A work-around that might help is to add new species to your system. Then, using the run-time command equilmol, you could create a rapid equilibrium between your current reactants and these new species. To you, your existing reactants and these new species would be identical, but now they would have different bimolecular reactions and so there's no conflict about which reaction is listed first."
Smoldyn starts slowly with complex membrane geometries
The problem is probably not with the complex geometry directly. Instead, you're probably using Smoldyn compartments that, combined with the complex geometry, lead to slow startup times. The issue is that Smoldyn needs to calculate accurate compartment volumes within each virtual box, and the only way that I have found to do this so far is by testing hundreds of random points within each box. With a lot of boxes and a lot of surface panels to test, this can take a very long time. Jim Schaff and I are working on fixing this problem.

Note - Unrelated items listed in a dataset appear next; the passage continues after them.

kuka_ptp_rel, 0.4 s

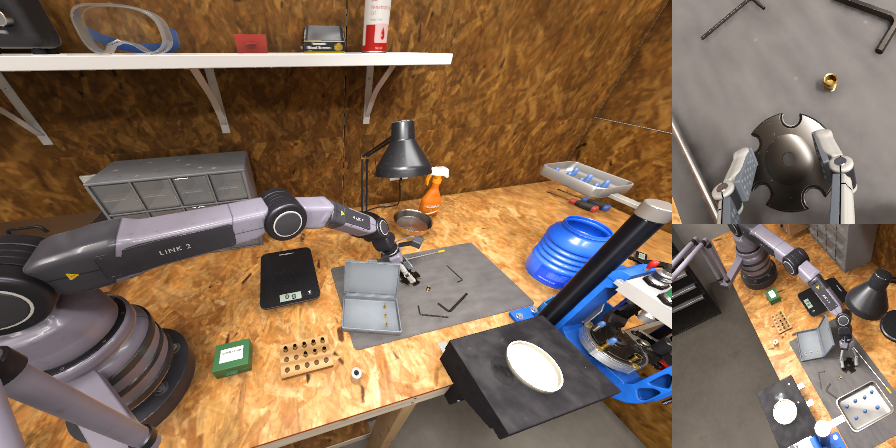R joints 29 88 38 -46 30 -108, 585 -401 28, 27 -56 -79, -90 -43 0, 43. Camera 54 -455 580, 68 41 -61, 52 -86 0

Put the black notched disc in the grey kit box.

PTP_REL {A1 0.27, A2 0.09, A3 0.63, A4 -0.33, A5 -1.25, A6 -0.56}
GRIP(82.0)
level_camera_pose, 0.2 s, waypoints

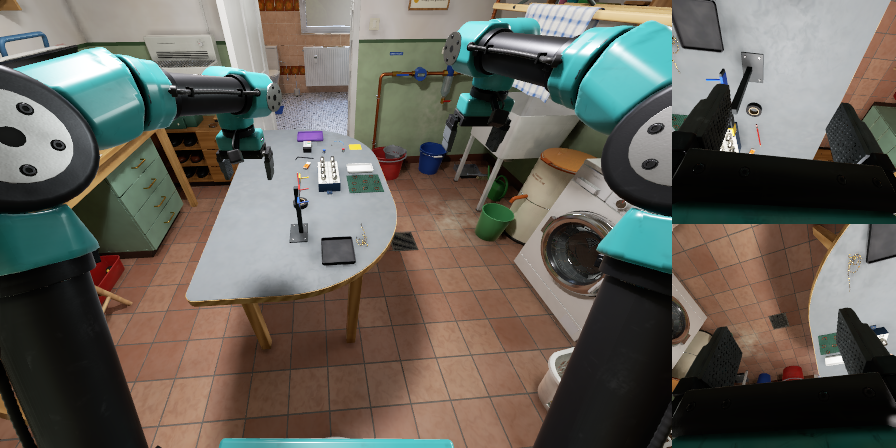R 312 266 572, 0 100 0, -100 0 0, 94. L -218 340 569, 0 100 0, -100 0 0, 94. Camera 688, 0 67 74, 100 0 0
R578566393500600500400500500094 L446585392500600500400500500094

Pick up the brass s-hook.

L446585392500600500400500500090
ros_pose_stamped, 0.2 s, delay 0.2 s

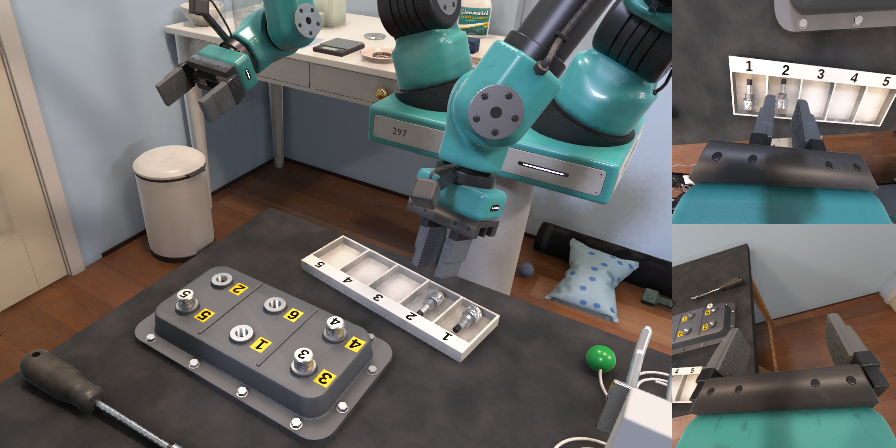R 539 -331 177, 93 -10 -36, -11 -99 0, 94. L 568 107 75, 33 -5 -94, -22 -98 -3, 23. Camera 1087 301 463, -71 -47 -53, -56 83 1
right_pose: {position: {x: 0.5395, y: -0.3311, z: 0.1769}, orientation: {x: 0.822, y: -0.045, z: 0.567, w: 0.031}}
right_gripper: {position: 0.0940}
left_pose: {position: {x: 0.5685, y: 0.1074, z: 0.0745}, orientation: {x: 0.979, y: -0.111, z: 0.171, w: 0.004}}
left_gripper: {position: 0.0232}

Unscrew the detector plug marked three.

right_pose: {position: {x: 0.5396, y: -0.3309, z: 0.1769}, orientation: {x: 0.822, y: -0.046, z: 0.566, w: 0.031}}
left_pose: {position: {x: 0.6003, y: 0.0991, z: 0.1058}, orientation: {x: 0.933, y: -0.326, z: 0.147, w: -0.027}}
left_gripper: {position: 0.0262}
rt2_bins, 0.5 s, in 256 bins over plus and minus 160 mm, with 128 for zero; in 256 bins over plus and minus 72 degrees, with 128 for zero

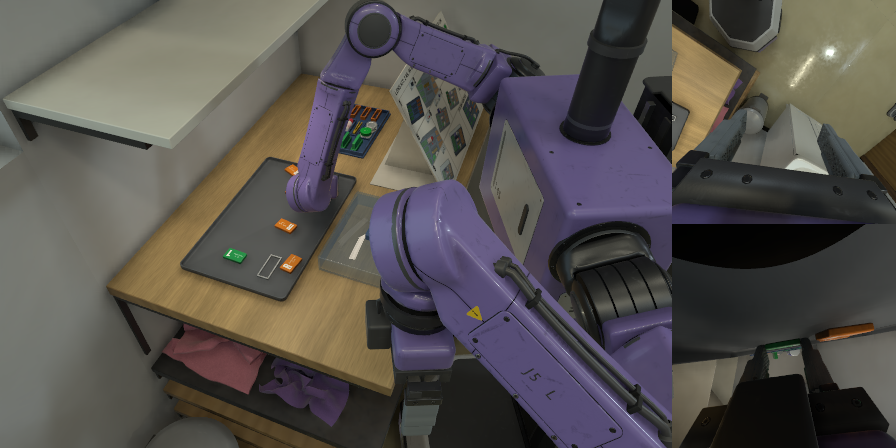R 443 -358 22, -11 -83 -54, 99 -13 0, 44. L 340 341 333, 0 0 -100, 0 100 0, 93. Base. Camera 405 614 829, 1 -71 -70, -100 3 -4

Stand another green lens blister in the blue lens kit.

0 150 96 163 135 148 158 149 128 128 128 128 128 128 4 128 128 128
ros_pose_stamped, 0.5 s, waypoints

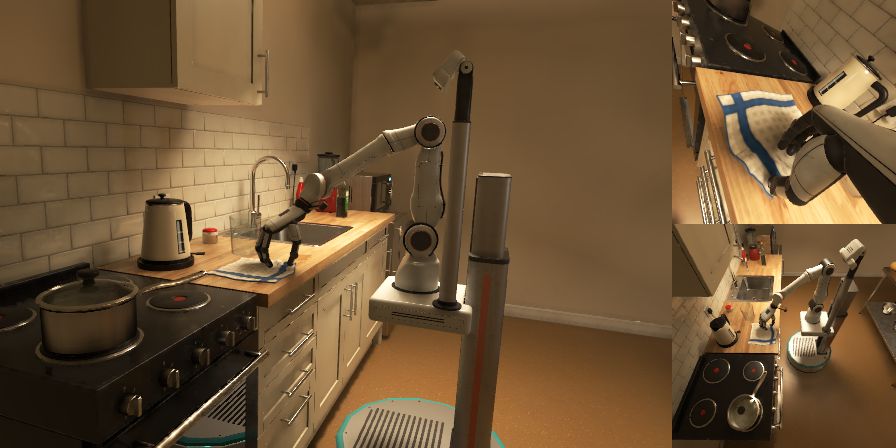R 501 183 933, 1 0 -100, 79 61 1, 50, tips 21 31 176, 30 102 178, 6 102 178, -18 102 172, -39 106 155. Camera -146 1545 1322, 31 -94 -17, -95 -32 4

My simulations are too slow
First, try to optimize your configuration file. Use molecule lists, try different box sizes, remove unnecessary commands, simplify surfaces, display graphics less often, etc. Also, try different time steps to figure out what is the longest time step that you can use that doesn't cause significant errors. My Methods in Molecular Biology paper (pdf) discusses these issues in depth.
Also, try the new GPU Smoldyn versions, which run hundreds of times faster than CPU Smoldyn. Lorenzo Dematté posted his version on sourceforge and Denis Gladkov's version is available at this website.
Smoldyn warns: "number of molecule species differ between mols and rxnss" (version 2.24)
This is a bug. If your code runs, then you can ignore it. Otherwise, try adding a "max_species" statement to your configuration file, which is supposed to be optional but seems to be needed in version 2.24. This bug was fixed for version 2.25.
My simulation crashes with a seg fault just after startup (version 2.24)
This is probably because the above bug. Add a max_species statement.
I would like specific Smoldyn additions for my research; how about collaborating?
Yes! We welcome collaborations with our users. We have several collaborations already and are always happy to establish more. If your Smoldyn wishes are along the lines of what we're already doing, then having a collaboration will help us focus our development towards our user's actual needs. If you want something else or want it on a faster timetable, then consider writing us into a grant so that we're able to dedicate the time to your needs. In any case, we love to hear what our users are doing with Smoldyn, so e-mails are very welcome.
I have code that might mesh well with Smoldyn; are you interested in it?
Yes, we're certainly interested in hearing about what you have. Whether we add it to Smoldyn directly, or add Smoldyn to your software, or make your code into one of Smoldyn's utility programs depends on what you wrote. In general though, we're excited to combine small programs to make bigger programs that can solve more problems. For example, Smoldyn is now a solver within both VCell and MOOSE; also, we're discussing creating links between CellOrganizer and Smoldyn.